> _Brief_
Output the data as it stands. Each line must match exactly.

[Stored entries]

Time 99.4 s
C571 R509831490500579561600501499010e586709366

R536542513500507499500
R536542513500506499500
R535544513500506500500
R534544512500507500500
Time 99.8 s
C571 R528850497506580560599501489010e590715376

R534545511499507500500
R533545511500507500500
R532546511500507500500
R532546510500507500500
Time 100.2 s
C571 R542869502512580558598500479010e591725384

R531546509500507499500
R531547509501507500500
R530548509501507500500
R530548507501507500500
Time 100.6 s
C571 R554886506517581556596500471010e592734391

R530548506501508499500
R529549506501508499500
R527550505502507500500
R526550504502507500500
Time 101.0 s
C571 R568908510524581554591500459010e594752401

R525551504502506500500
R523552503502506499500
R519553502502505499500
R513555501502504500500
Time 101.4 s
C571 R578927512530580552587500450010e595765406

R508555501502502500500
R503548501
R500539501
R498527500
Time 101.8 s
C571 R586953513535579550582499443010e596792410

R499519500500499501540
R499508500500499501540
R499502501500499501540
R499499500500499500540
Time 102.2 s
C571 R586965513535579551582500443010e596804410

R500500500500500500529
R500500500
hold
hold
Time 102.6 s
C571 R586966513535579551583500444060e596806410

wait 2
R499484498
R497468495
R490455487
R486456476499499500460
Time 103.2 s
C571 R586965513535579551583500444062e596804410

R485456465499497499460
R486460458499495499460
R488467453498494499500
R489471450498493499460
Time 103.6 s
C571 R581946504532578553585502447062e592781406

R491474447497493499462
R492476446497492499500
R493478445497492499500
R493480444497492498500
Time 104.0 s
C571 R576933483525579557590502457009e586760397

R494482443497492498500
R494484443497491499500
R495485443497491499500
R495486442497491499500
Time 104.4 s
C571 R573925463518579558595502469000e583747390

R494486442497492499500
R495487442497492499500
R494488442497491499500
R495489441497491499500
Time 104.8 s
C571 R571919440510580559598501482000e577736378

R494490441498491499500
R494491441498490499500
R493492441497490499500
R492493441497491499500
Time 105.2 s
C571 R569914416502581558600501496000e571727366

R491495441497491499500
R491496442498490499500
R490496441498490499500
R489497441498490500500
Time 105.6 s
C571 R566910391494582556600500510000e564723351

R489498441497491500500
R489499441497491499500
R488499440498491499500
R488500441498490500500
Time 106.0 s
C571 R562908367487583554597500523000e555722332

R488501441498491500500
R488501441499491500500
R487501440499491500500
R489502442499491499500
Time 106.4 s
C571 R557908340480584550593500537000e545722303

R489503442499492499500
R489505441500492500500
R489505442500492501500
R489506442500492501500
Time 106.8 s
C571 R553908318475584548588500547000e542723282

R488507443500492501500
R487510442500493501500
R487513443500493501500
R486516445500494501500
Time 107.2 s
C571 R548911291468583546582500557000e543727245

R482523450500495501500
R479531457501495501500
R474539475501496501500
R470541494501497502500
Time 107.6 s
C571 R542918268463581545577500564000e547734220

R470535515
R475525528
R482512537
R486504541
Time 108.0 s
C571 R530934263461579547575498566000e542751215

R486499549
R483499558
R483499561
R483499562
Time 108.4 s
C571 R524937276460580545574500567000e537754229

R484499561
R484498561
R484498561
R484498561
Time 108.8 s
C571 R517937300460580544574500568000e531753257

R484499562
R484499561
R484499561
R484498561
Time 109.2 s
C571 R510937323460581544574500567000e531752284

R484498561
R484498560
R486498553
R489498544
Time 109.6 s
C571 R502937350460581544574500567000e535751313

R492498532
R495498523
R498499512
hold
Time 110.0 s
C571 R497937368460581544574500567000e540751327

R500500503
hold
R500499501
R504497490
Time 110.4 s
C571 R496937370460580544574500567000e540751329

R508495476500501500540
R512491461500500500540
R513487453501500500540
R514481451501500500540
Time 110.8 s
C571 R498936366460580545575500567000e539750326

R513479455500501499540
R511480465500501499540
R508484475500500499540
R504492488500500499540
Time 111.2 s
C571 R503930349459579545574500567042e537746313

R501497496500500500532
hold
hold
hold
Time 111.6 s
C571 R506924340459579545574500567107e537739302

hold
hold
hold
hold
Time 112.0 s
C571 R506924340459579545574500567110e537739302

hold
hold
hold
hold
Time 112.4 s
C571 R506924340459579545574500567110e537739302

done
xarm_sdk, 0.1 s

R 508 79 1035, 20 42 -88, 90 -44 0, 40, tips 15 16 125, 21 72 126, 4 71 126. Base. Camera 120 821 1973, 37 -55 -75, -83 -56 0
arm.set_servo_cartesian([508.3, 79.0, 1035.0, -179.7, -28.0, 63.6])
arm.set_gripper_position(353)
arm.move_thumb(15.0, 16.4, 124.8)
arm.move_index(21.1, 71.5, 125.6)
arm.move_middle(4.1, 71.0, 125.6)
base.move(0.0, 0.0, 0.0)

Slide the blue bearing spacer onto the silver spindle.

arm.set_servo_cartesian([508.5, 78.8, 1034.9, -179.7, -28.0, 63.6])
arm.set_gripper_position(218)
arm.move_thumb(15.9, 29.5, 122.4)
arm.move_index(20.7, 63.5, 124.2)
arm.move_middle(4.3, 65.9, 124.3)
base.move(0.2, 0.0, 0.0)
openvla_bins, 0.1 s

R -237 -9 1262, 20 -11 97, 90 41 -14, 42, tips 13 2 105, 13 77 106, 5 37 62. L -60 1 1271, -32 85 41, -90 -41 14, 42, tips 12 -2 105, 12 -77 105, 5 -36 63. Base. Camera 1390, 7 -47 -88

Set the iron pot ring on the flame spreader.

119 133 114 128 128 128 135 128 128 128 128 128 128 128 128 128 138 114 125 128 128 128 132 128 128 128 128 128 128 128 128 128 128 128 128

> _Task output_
Time 99.4 s
C571 R509831490500579561600501499010e586709366

R536542513500507499500
R536542513500506499500
R535544513500506500500
R534544512500507500500
Time 99.8 s
C571 R528850497506580560599501489010e590715376

R534545511499507500500
R533545511500507500500
R532546511500507500500
R532546510500507500500
Time 100.2 s
C571 R542869502512580558598500479010e591725384

R531546509500507499500
R531547509501507500500
R530548509501507500500
R530548507501507500500
Time 100.6 s
C571 R554886506517581556596500471010e592734391

R530548506501508499500
R529549506501508499500
R527550505502507500500
R526550504502507500500
Time 101.0 s
C571 R568908510524581554591500459010e594752401

R525551504502506500500
R523552503502506499500
R519553502502505499500
R513555501502504500500
Time 101.4 s
C571 R578927512530580552587500450010e595765406

R508555501502502500500
R503548501
R500539501
R498527500
Time 101.8 s
C571 R586953513535579550582499443010e596792410

R499519500500499501540
R499508500500499501540
R499502501500499501540
R499499500500499500540
Time 102.2 s
C571 R586965513535579551582500443010e596804410

R500500500500500500529
R500500500
hold
hold
Time 102.6 s
C571 R586966513535579551583500444060e596806410

wait 2
R499484498
R497468495
R490455487
R486456476499499500460
Time 103.2 s
C571 R586965513535579551583500444062e596804410

R485456465499497499460
R486460458499495499460
R488467453498494499500
R489471450498493499460
Time 103.6 s
C571 R581946504532578553585502447062e592781406

R491474447497493499462
R492476446497492499500
R493478445497492499500
R493480444497492498500
Time 104.0 s
C571 R576933483525579557590502457009e586760397

R494482443497492498500
R494484443497491499500
R495485443497491499500
R495486442497491499500
Time 104.4 s
C571 R573925463518579558595502469000e583747390

R494486442497492499500
R495487442497492499500
R494488442497491499500
R495489441497491499500
Time 104.8 s
C571 R571919440510580559598501482000e577736378

R494490441498491499500
R494491441498490499500
R493492441497490499500
R492493441497491499500
Time 105.2 s
C571 R569914416502581558600501496000e571727366

R491495441497491499500
R491496442498490499500
R490496441498490499500
R489497441498490500500
Time 105.6 s
C571 R566910391494582556600500510000e564723351

R489498441497491500500
R489499441497491499500
R488499440498491499500
R488500441498490500500
Time 106.0 s
C571 R562908367487583554597500523000e555722332

R488501441498491500500
R488501441499491500500
R487501440499491500500
R489502442499491499500
Time 106.4 s
C571 R557908340480584550593500537000e545722303

R489503442499492499500
R489505441500492500500
R489505442500492501500
R489506442500492501500
Time 106.8 s
C571 R553908318475584548588500547000e542723282

R488507443500492501500
R487510442500493501500
R487513443500493501500
R486516445500494501500
Time 107.2 s
C571 R548911291468583546582500557000e543727245

R482523450500495501500
R479531457501495501500
R474539475501496501500
R470541494501497502500
Time 107.6 s
C571 R542918268463581545577500564000e547734220

R470535515
R475525528
R482512537
R486504541
Time 108.0 s
C571 R530934263461579547575498566000e542751215

R486499549
R483499558
R483499561
R483499562
Time 108.4 s
C571 R524937276460580545574500567000e537754229

R484499561
R484498561
R484498561
R484498561
Time 108.8 s
C571 R517937300460580544574500568000e531753257

R484499562
R484499561
R484499561
R484498561
Time 109.2 s
C571 R510937323460581544574500567000e531752284

R484498561
R484498560
R486498553
R489498544
Time 109.6 s
C571 R502937350460581544574500567000e535751313

R492498532
R495498523
R498499512
hold
Time 110.0 s
C571 R497937368460581544574500567000e540751327

R500500503
hold
R500499501
R504497490
Time 110.4 s
C571 R496937370460580544574500567000e540751329

R508495476500501500540
R512491461500500500540
R513487453501500500540
R514481451501500500540
Time 110.8 s
C571 R498936366460580545575500567000e539750326

R513479455500501499540
R511480465500501499540
R508484475500500499540
R504492488500500499540
Time 111.2 s
C571 R503930349459579545574500567042e537746313

R501497496500500500532
hold
hold
hold
Time 111.6 s
C571 R506924340459579545574500567107e537739302

hold
hold
hold
hold
Time 112.0 s
C571 R506924340459579545574500567110e537739302

hold
hold
hold
hold
Time 112.4 s
C571 R506924340459579545574500567110e537739302

done
xarm_sdk, 0.1 s

R 508 79 1035, 20 42 -88, 90 -44 0, 40, tips 15 16 125, 21 72 126, 4 71 126. Base. Camera 120 821 1973, 37 -55 -75, -83 -56 0
arm.set_servo_cartesian([508.3, 79.0, 1035.0, -179.7, -28.0, 63.6])
arm.set_gripper_position(353)
arm.move_thumb(15.0, 16.4, 124.8)
arm.move_index(21.1, 71.5, 125.6)
arm.move_middle(4.1, 71.0, 125.6)
base.move(0.0, 0.0, 0.0)

Slide the blue bearing spacer onto the silver spindle.

arm.set_servo_cartesian([508.5, 78.8, 1034.9, -179.7, -28.0, 63.6])
arm.set_gripper_position(218)
arm.move_thumb(15.9, 29.5, 122.4)
arm.move_index(20.7, 63.5, 124.2)
arm.move_middle(4.3, 65.9, 124.3)
base.move(0.2, 0.0, 0.0)
openvla_bins, 0.1 s

R -237 -9 1262, 20 -11 97, 90 41 -14, 42, tips 13 2 105, 13 77 106, 5 37 62. L -60 1 1271, -32 85 41, -90 -41 14, 42, tips 12 -2 105, 12 -77 105, 5 -36 63. Base. Camera 1390, 7 -47 -88

Set the iron pot ring on the flame spreader.

119 133 114 128 128 128 135 128 128 128 128 128 128 128 128 128 138 114 125 128 128 128 132 128 128 128 128 128 128 128 128 128 128 128 128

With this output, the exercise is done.